Por otro lado, estos grandes rasgos, de nuevo, esconden detalles importantes sobre el consumo de alcohol. Sabemos que el consumo de alcohol en la familia siguió prácticamente igual, mientras que bajó radicalmente el consumo con amigos y compañeros de trabajo. Lo que aumentó fue el consumo solitario de alcohol. Este dato esconde de nuevo una diferenciación interesante: Al ser el vino la bebida alcohólica consumida en casa por excelencia, en el cálculo total del consumo de alcohol en casa aumentó el del vino, y bajó el consumo de cervezas y otras bebidas espirituosas, más relacionadas con la sociabilidad en los bares.
Y surgió una forma nueva de beber: el consumo online. Sea en reuniones online con amigos y familiares o en las múltiples experiencias de cata, de cursos especializados para enófilos y hasta enoturismo online, se multiplicaron estos modos novedosos a causa de la situación pandémica. De hecho, surgió todo un nuevo ámbito de ocio online. Aumentaron las compras online y las solicitudes de comida a casa. Muchos restaurantes pudieron sobrevivir a base de este nuevo modelo de negocio.
Y también las razones de consumir cambiaron. Se bebió menos alcohol por cuestiones de sociabilidad o celebraciones, pero aumentó el consumo como estrategia de relajación, para dormir o para luchar contra la ansiedad (y por responsabilidad hay que avisar aquí de que no es una estrategia recomendable utilizar el alcohol contra problemas psicológicos).

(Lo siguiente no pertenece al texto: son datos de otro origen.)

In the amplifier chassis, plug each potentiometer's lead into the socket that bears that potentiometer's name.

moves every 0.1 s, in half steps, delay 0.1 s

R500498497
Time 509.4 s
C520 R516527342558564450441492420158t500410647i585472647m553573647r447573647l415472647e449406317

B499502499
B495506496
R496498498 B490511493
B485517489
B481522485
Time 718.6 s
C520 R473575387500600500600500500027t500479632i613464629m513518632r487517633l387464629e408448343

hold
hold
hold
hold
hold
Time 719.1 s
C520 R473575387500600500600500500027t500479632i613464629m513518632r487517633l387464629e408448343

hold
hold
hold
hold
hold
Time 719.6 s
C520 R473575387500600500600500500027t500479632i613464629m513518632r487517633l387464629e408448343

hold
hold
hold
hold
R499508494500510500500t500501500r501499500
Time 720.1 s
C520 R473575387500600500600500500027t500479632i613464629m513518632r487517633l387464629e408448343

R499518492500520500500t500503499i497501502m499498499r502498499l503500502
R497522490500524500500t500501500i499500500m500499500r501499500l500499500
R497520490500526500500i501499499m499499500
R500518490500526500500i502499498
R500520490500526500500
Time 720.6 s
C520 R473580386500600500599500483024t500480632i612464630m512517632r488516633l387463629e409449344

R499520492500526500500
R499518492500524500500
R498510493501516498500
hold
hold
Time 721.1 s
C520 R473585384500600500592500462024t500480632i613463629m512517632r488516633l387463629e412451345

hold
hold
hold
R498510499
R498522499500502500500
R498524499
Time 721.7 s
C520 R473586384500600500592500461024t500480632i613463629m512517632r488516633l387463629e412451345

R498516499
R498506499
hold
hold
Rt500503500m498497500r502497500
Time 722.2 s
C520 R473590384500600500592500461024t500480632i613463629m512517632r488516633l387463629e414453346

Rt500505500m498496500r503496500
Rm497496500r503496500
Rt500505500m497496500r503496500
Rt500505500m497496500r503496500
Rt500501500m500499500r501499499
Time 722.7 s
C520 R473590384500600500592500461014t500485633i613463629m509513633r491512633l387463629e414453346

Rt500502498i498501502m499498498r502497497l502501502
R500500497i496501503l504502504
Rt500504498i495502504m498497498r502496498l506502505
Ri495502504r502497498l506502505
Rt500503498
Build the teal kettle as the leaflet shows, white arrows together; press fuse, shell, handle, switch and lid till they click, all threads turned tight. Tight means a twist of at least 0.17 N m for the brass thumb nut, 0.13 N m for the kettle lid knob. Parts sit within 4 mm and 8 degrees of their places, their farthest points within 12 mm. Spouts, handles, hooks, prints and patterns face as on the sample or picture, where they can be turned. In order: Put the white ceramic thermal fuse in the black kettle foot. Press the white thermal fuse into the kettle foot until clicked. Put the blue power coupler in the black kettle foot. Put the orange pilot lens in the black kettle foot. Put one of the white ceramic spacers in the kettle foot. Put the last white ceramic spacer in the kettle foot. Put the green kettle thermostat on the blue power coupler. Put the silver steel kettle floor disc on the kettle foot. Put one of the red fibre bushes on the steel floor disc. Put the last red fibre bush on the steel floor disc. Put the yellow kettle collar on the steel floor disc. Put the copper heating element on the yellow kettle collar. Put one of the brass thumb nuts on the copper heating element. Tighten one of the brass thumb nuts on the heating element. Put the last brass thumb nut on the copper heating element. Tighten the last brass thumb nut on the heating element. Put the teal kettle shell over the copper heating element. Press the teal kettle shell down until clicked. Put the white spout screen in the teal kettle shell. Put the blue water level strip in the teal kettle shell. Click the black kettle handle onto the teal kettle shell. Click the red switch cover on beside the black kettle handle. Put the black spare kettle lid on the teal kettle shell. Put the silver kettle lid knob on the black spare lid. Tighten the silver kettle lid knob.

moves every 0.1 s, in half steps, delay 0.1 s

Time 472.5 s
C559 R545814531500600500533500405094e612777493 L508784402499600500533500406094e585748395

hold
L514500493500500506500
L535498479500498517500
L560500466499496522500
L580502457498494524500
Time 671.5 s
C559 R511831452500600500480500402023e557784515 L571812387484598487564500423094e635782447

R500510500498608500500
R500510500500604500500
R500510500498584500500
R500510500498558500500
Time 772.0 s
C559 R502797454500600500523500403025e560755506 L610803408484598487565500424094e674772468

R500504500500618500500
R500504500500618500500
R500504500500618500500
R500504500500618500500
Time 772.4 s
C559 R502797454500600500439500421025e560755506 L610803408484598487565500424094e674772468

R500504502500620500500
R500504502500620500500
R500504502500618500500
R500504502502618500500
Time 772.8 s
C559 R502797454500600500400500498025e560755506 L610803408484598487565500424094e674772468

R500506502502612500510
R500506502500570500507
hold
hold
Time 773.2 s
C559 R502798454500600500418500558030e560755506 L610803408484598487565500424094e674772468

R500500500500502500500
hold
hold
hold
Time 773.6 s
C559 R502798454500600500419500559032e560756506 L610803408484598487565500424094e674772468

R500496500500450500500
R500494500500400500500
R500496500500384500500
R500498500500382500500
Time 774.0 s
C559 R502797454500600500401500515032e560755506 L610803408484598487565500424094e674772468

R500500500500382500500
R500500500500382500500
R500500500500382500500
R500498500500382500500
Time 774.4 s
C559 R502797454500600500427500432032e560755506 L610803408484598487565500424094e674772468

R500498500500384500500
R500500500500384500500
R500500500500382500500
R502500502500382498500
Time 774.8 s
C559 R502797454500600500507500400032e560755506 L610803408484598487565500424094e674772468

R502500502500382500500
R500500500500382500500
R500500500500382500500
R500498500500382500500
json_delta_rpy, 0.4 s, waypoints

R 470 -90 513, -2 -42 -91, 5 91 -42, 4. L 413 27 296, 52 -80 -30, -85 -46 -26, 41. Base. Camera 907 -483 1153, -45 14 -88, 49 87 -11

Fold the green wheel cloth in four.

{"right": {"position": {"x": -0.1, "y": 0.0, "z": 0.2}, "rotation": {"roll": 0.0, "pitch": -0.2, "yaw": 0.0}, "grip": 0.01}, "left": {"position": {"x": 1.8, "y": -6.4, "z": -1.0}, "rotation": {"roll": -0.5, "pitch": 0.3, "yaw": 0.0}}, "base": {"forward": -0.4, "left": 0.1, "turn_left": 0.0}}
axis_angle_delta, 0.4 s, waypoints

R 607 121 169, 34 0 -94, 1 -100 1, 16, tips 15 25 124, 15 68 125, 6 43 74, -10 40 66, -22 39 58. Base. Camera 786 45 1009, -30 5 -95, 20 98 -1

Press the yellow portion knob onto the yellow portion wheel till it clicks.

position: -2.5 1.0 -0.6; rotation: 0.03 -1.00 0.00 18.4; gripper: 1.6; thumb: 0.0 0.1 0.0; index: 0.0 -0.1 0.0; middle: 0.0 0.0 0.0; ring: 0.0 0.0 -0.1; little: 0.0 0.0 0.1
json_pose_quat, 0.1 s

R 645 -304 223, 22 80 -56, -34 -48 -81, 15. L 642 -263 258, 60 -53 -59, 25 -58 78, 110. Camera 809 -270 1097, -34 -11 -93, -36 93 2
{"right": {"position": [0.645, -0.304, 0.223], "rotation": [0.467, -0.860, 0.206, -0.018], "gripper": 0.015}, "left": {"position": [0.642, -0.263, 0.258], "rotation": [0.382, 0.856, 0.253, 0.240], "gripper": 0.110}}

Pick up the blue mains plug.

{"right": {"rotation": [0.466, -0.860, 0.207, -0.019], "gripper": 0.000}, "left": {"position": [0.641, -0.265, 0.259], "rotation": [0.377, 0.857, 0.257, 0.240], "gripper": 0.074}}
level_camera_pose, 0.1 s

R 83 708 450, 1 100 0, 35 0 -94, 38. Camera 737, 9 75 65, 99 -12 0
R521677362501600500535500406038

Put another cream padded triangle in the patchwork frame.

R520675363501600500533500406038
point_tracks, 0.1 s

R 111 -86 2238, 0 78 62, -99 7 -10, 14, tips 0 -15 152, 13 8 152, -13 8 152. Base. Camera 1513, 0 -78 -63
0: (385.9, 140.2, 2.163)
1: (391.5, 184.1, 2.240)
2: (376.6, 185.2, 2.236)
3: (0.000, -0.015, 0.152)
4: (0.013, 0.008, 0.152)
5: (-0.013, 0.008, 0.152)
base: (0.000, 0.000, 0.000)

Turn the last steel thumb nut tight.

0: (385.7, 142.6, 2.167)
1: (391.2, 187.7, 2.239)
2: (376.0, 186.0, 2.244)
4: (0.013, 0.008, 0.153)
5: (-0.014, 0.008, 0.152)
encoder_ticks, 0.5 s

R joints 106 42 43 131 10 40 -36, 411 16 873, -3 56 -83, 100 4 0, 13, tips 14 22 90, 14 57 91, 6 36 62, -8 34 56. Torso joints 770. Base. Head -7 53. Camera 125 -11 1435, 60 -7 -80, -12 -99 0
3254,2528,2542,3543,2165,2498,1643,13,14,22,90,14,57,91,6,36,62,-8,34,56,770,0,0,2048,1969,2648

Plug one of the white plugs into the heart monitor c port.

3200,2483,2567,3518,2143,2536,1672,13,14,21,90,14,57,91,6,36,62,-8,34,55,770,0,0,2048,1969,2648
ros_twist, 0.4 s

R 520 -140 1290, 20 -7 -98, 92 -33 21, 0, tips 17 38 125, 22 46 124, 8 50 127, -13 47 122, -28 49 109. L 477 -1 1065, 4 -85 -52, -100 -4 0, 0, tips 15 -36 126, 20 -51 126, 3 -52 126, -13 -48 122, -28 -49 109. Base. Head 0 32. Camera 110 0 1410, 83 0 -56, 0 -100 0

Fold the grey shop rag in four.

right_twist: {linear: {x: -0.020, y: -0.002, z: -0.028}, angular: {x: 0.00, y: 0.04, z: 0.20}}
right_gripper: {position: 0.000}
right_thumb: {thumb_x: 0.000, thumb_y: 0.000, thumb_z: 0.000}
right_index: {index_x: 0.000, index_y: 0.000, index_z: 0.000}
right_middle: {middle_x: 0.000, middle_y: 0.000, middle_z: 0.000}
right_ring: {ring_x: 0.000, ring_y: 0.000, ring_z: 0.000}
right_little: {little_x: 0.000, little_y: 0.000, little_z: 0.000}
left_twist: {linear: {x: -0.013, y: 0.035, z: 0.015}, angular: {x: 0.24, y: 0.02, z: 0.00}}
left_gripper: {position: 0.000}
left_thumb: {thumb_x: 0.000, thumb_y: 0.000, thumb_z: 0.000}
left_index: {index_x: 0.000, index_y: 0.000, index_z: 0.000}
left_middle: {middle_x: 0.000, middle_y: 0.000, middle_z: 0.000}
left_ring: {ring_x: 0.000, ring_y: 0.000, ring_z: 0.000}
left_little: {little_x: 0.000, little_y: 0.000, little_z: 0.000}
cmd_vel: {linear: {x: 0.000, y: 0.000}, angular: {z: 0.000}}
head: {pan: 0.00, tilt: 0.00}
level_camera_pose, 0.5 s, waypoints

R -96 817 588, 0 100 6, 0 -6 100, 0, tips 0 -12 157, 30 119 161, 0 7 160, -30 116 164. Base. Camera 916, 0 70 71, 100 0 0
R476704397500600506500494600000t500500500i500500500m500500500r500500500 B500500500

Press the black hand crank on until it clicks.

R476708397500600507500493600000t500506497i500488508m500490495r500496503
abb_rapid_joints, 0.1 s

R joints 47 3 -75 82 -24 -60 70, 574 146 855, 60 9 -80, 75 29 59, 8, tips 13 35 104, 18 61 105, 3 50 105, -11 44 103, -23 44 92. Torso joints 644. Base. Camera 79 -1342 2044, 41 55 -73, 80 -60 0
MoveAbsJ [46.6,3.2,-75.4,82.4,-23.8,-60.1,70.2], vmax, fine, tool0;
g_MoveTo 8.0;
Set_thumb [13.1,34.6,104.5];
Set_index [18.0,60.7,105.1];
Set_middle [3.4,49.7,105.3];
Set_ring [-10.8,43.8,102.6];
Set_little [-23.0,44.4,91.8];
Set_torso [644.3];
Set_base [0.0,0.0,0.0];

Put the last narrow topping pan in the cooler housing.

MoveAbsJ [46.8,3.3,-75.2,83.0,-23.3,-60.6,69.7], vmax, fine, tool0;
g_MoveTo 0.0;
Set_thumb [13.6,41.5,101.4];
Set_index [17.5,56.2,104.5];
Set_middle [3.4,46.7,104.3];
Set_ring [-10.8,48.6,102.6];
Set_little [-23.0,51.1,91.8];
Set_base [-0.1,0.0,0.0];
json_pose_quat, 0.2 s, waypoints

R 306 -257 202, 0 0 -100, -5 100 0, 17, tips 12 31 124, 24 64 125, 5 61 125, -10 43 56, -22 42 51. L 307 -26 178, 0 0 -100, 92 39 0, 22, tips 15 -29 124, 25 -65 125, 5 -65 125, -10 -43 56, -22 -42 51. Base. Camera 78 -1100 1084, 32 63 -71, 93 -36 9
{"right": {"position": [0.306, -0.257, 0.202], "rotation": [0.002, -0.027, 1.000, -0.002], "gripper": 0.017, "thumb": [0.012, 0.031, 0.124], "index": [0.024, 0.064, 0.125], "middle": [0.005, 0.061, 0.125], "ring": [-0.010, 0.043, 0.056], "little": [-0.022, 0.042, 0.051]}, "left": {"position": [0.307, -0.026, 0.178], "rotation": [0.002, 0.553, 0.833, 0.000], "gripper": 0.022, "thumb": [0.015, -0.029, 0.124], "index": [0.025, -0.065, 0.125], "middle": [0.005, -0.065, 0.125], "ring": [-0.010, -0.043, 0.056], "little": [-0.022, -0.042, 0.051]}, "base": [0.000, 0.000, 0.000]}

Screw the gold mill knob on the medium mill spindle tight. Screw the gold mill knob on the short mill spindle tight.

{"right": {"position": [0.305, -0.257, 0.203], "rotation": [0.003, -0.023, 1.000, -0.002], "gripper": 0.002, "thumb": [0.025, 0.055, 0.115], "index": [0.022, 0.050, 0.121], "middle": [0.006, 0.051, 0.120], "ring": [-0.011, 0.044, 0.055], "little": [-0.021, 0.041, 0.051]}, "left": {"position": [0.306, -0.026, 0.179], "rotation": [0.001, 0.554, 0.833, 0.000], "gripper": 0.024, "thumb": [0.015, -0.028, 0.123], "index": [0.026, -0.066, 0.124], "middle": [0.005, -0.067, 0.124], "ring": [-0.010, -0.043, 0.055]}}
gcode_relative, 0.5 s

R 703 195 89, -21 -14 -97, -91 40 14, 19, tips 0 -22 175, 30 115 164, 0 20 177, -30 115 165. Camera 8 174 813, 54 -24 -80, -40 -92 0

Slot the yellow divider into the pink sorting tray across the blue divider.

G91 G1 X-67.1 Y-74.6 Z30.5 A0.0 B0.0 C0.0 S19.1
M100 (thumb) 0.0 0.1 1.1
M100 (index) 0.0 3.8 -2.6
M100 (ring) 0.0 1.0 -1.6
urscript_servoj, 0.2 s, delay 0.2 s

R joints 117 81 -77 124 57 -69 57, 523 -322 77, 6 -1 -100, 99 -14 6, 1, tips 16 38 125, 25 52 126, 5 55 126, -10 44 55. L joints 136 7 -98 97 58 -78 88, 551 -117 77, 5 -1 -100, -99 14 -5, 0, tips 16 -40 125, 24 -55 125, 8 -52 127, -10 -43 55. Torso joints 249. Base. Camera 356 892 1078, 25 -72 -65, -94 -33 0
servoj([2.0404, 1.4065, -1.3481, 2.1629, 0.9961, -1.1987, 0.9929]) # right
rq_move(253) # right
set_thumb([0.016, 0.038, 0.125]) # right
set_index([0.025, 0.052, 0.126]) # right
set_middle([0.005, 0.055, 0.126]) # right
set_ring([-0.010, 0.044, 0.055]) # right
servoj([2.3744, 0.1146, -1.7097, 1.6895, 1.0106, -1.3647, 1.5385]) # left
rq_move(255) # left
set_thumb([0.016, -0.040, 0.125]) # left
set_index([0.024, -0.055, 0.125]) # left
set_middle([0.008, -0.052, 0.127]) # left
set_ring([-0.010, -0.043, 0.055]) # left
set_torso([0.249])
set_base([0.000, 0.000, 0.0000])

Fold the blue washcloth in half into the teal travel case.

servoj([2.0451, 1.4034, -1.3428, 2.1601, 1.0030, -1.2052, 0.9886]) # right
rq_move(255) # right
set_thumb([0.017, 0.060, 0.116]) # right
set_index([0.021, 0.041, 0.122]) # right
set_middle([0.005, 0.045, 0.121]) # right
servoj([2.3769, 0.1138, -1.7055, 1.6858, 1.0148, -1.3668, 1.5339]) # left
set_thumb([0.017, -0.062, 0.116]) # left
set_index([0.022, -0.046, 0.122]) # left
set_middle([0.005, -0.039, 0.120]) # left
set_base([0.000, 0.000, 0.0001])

Mirando ahora a los productores de vino que, por su vínculo con la tierra y la economía regional, tienen una relevancia importante para la estabilidad social y económica, estos cambios no podían quedar sin efecto. Algunos de los grandes productores —o aquellos que producen vino a granel para estos grandes productores— y que trabajan sobre todo con las grandes cadenas de supermercados, incluso pudieron ver aumentadas sus ventas. En cambio, las bodegas pequeñas que dependen más de la venta directa, de las tiendas especializadas y sobre todo de la gastronomía, han sido las que más han sufrido la crisis económica derivada de la pandemia.
Los efectos del COVID sobre la industria del vino y sobre los habitos de los consumidores a medio plazo todavía no son del todo claros. Lo que está claro es que ser humano es un animal de hábitos. El cambio forzoso de estos le puede producir estrés, ansiedad y una sensación de pérdida de control. Por ello, resulta tan importante el surgimiento de nuevas formas de relacionarse o de consumir que ofrezcan estructuras alternativas. Muchas de ellas ya han venido para quedarse incluso en la situación post-pandémica.